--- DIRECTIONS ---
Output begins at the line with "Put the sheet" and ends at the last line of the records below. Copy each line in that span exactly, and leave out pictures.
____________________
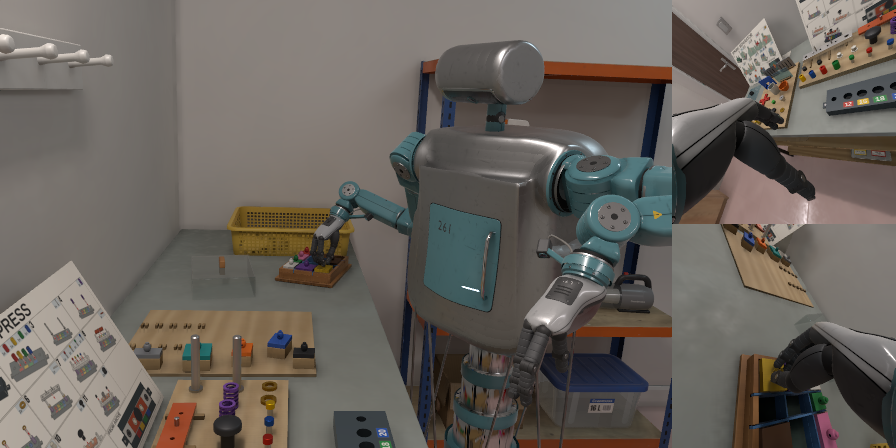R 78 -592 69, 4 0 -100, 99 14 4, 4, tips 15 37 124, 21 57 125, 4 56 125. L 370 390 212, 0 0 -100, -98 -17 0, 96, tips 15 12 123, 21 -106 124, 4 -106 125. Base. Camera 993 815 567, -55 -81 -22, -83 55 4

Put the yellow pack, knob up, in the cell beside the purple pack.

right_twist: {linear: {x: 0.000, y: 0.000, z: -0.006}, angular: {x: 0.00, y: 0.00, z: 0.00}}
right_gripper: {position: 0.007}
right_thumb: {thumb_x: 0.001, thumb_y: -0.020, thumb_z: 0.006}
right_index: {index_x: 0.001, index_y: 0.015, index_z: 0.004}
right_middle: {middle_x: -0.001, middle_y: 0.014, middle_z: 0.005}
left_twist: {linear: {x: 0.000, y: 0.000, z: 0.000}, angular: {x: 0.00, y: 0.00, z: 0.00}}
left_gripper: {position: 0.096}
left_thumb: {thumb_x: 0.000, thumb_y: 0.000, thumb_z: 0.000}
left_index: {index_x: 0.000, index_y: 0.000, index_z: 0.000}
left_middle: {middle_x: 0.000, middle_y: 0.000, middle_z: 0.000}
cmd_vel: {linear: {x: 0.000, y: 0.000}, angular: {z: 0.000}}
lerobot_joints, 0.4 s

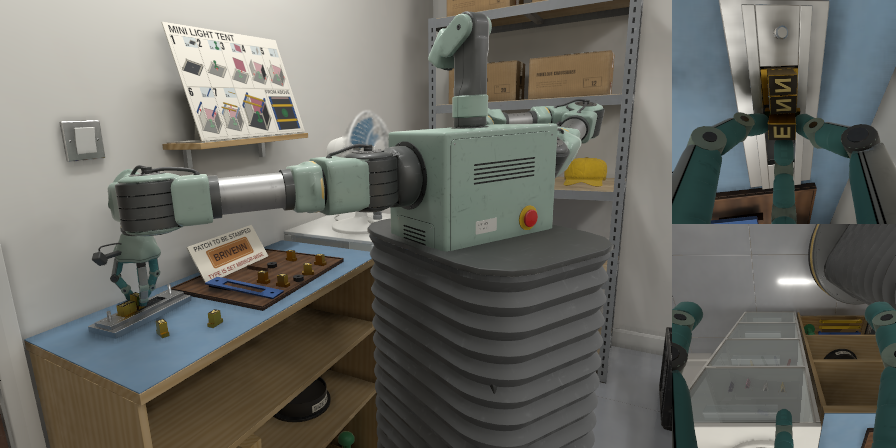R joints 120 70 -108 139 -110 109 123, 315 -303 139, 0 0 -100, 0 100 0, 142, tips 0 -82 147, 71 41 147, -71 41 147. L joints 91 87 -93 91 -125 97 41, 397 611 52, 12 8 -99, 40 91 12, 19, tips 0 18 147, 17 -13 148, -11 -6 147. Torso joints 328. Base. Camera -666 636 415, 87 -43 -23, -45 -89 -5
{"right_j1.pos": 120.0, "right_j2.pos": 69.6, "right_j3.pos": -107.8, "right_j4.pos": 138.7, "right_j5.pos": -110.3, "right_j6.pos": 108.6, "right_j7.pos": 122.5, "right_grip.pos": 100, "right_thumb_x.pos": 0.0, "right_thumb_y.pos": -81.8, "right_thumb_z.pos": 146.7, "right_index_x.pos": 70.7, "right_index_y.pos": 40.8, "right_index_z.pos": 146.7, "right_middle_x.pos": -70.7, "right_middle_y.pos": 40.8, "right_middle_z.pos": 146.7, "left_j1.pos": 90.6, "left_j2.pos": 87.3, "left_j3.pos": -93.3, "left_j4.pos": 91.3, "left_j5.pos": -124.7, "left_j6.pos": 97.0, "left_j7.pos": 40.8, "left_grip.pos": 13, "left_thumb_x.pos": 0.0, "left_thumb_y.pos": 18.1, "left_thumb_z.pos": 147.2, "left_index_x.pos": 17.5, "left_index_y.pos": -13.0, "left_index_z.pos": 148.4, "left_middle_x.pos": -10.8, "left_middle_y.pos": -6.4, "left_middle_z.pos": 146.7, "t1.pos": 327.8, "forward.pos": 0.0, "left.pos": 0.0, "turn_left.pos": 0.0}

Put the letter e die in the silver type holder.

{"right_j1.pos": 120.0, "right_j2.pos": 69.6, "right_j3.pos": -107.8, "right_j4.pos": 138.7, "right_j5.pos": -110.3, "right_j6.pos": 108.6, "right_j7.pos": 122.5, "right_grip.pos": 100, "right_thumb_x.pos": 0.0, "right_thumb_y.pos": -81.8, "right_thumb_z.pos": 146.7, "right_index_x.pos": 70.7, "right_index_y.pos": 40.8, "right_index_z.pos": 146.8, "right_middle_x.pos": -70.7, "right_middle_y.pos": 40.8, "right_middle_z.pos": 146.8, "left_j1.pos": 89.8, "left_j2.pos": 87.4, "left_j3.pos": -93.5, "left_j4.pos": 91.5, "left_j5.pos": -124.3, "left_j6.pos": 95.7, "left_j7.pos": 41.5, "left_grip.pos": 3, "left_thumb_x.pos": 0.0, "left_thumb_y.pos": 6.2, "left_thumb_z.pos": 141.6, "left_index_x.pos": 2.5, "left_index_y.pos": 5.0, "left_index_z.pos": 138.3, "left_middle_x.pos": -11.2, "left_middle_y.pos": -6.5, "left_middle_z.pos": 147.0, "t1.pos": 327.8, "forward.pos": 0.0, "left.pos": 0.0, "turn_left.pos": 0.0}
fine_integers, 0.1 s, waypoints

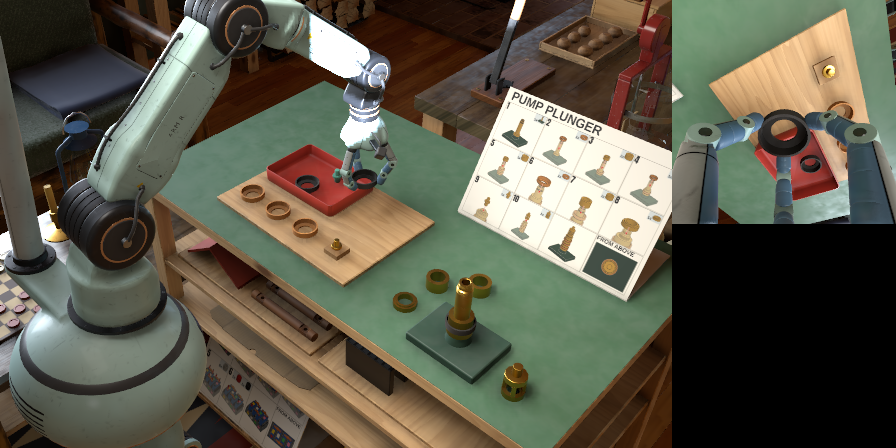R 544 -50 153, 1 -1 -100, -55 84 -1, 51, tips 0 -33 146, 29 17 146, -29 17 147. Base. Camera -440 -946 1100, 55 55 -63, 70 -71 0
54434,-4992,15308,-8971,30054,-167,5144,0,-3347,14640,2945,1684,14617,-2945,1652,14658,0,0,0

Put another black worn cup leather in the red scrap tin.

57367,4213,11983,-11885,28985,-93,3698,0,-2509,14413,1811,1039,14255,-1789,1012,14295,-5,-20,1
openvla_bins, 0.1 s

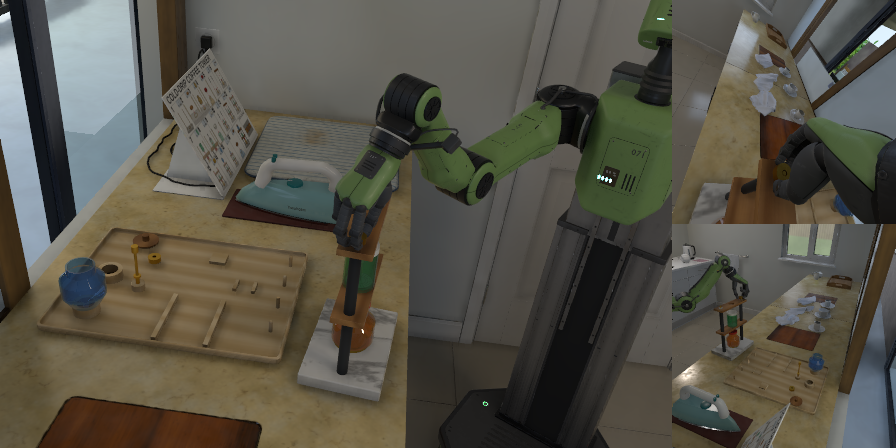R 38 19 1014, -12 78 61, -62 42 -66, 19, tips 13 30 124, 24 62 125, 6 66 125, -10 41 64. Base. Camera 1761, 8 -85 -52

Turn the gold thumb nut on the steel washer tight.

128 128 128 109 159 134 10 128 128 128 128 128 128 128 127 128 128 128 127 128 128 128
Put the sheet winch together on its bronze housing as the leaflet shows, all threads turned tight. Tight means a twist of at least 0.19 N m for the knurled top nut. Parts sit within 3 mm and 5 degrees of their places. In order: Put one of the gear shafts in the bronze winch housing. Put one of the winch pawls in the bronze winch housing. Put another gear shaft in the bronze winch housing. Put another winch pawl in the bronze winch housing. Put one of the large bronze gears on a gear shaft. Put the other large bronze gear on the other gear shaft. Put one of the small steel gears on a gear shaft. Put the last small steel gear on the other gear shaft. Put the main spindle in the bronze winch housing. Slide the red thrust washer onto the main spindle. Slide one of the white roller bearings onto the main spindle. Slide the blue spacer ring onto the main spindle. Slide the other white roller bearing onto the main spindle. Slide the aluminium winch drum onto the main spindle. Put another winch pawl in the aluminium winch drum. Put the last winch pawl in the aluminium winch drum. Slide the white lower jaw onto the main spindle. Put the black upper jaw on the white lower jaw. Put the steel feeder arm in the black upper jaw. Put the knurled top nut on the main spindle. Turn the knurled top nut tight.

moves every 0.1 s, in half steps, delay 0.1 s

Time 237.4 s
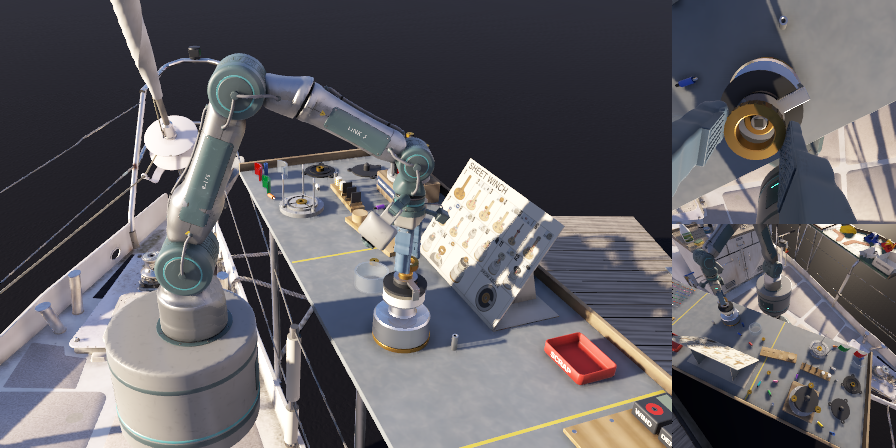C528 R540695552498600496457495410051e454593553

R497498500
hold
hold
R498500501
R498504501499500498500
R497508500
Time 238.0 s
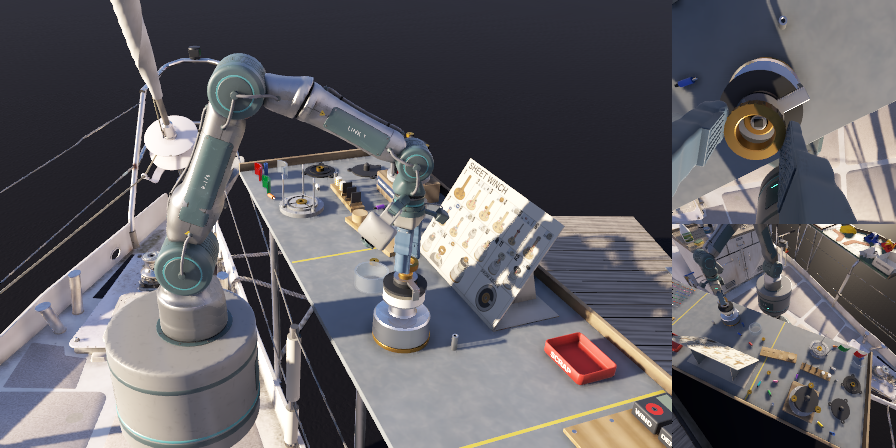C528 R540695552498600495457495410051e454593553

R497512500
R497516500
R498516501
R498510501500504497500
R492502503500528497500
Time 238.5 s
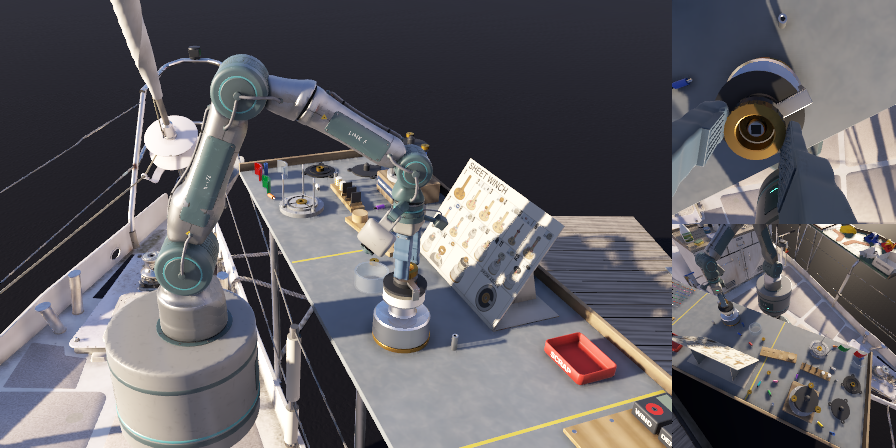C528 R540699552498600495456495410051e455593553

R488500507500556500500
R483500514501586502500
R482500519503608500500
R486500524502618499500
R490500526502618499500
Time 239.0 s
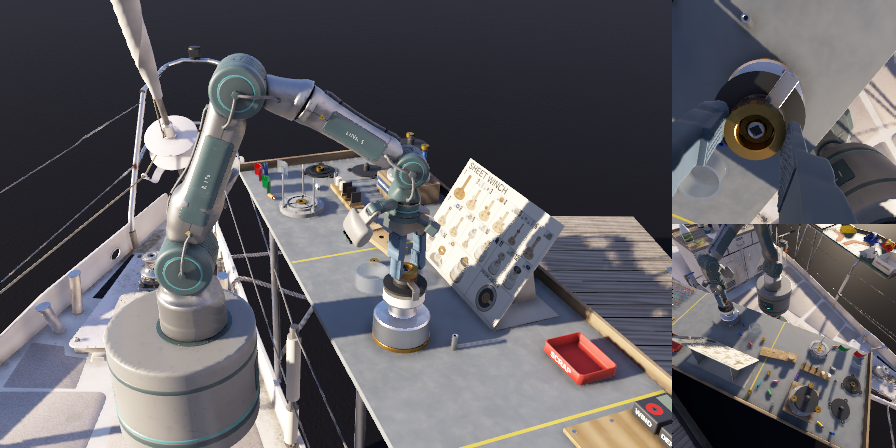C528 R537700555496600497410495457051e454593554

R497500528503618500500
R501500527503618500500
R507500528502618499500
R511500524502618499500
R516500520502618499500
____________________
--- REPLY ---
Put the sheet winch together on its bronze housing as the leaflet shows, all threads turned tight. Tight means a twist of at least 0.19 N m for the knurled top nut. Parts sit within 3 mm and 5 degrees of their places. In order: Put one of the gear shafts in the bronze winch housing. Put one of the winch pawls in the bronze winch housing. Put another gear shaft in the bronze winch housing. Put another winch pawl in the bronze winch housing. Put one of the large bronze gears on a gear shaft. Put the other large bronze gear on the other gear shaft. Put one of the small steel gears on a gear shaft. Put the last small steel gear on the other gear shaft. Put the main spindle in the bronze winch housing. Slide the red thrust washer onto the main spindle. Slide one of the white roller bearings onto the main spindle. Slide the blue spacer ring onto the main spindle. Slide the other white roller bearing onto the main spindle. Slide the aluminium winch drum onto the main spindle. Put another winch pawl in the aluminium winch drum. Put the last winch pawl in the aluminium winch drum. Slide the white lower jaw onto the main spindle. Put the black upper jaw on the white lower jaw. Put the steel feeder arm in the black upper jaw. Put the knurled top nut on the main spindle. Turn the knurled top nut tight.

moves every 0.1 s, in half steps, delay 0.1 s

Time 237.4 s
C528 R540695552498600496457495410051e454593553

R497498500
hold
hold
R498500501
R498504501499500498500
R497508500
Time 238.0 s
C528 R540695552498600495457495410051e454593553

R497512500
R497516500
R498516501
R498510501500504497500
R492502503500528497500
Time 238.5 s
C528 R540699552498600495456495410051e455593553

R488500507500556500500
R483500514501586502500
R482500519503608500500
R486500524502618499500
R490500526502618499500
Time 239.0 s
C528 R537700555496600497410495457051e454593554

R497500528503618500500
R501500527503618500500
R507500528502618499500
R511500524502618499500
R516500520502618499500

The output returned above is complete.